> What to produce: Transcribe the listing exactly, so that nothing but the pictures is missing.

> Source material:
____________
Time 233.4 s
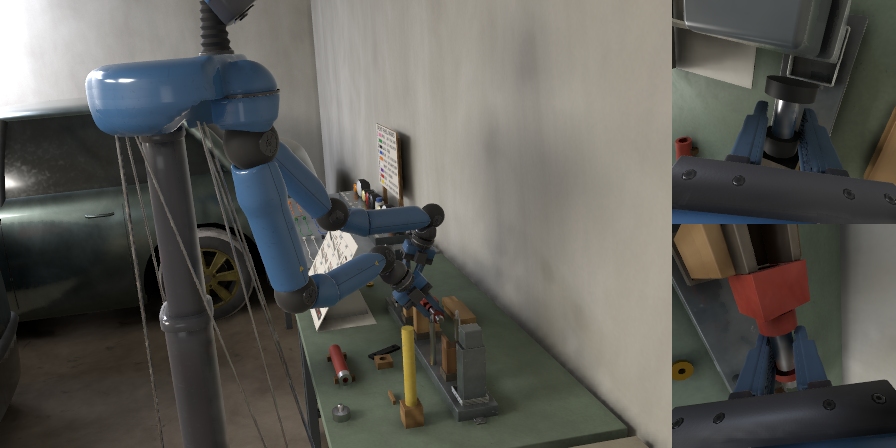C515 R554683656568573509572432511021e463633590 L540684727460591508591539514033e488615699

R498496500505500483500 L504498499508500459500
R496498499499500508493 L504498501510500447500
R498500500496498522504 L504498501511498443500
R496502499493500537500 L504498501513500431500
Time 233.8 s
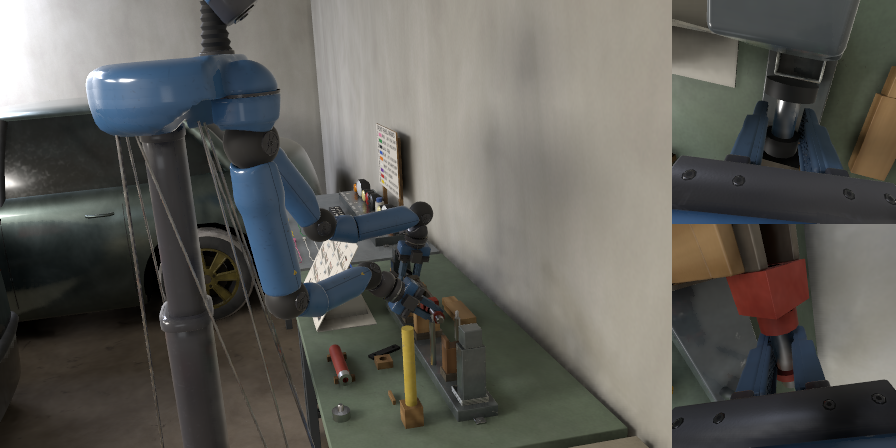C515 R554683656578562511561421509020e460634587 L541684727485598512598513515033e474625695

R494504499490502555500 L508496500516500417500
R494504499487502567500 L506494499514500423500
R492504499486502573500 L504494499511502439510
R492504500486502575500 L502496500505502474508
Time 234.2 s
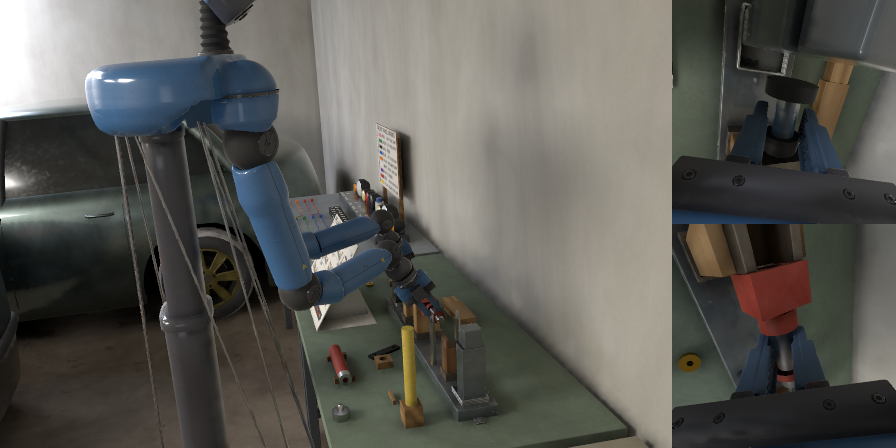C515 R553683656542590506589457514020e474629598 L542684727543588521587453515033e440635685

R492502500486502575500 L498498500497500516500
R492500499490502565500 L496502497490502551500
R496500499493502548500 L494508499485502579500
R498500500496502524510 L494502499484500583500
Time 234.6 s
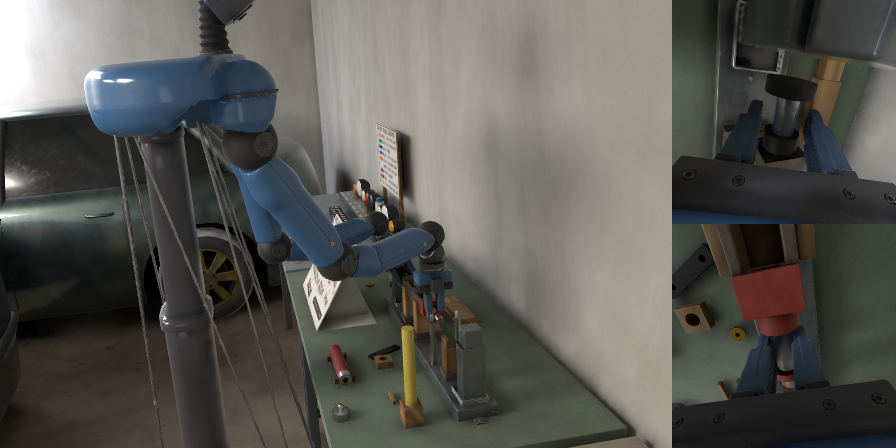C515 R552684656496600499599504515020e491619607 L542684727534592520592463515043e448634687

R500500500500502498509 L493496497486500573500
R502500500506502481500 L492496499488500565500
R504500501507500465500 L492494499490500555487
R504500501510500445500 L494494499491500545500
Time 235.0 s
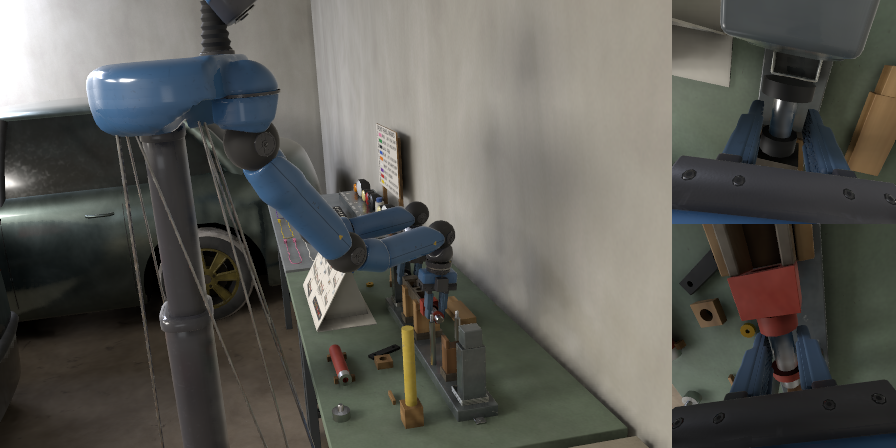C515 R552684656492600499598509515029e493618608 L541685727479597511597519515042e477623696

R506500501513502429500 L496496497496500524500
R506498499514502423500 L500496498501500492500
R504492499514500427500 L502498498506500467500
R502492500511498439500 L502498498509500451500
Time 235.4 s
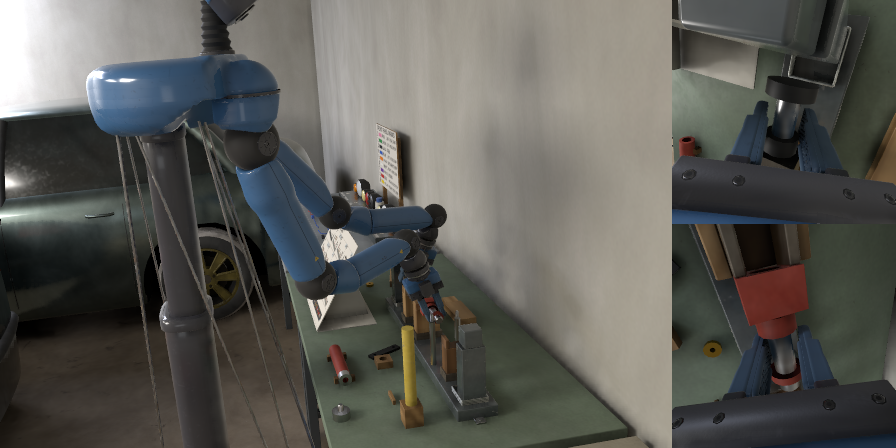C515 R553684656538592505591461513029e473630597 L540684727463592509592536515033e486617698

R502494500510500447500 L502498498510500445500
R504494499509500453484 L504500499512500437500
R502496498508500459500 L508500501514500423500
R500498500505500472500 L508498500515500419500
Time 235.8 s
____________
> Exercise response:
Time 233.4 s
C515 R554683656568573509572432511021e463633590 L540684727460591508591539514033e488615699

R498496500505500483500 L504498499508500459500
R496498499499500508493 L504498501510500447500
R498500500496498522504 L504498501511498443500
R496502499493500537500 L504498501513500431500
Time 233.8 s
C515 R554683656578562511561421509020e460634587 L541684727485598512598513515033e474625695

R494504499490502555500 L508496500516500417500
R494504499487502567500 L506494499514500423500
R492504499486502573500 L504494499511502439510
R492504500486502575500 L502496500505502474508
Time 234.2 s
C515 R553683656542590506589457514020e474629598 L542684727543588521587453515033e440635685

R492502500486502575500 L498498500497500516500
R492500499490502565500 L496502497490502551500
R496500499493502548500 L494508499485502579500
R498500500496502524510 L494502499484500583500
Time 234.6 s
C515 R552684656496600499599504515020e491619607 L542684727534592520592463515043e448634687

R500500500500502498509 L493496497486500573500
R502500500506502481500 L492496499488500565500
R504500501507500465500 L492494499490500555487
R504500501510500445500 L494494499491500545500
Time 235.0 s
C515 R552684656492600499598509515029e493618608 L541685727479597511597519515042e477623696

R506500501513502429500 L496496497496500524500
R506498499514502423500 L500496498501500492500
R504492499514500427500 L502498498506500467500
R502492500511498439500 L502498498509500451500
Time 235.4 s
C515 R553684656538592505591461513029e473630597 L540684727463592509592536515033e486617698

R502494500510500447500 L502498498510500445500
R504494499509500453484 L504500499512500437500
R502496498508500459500 L508500501514500423500
R500498500505500472500 L508498500515500419500
Time 235.8 s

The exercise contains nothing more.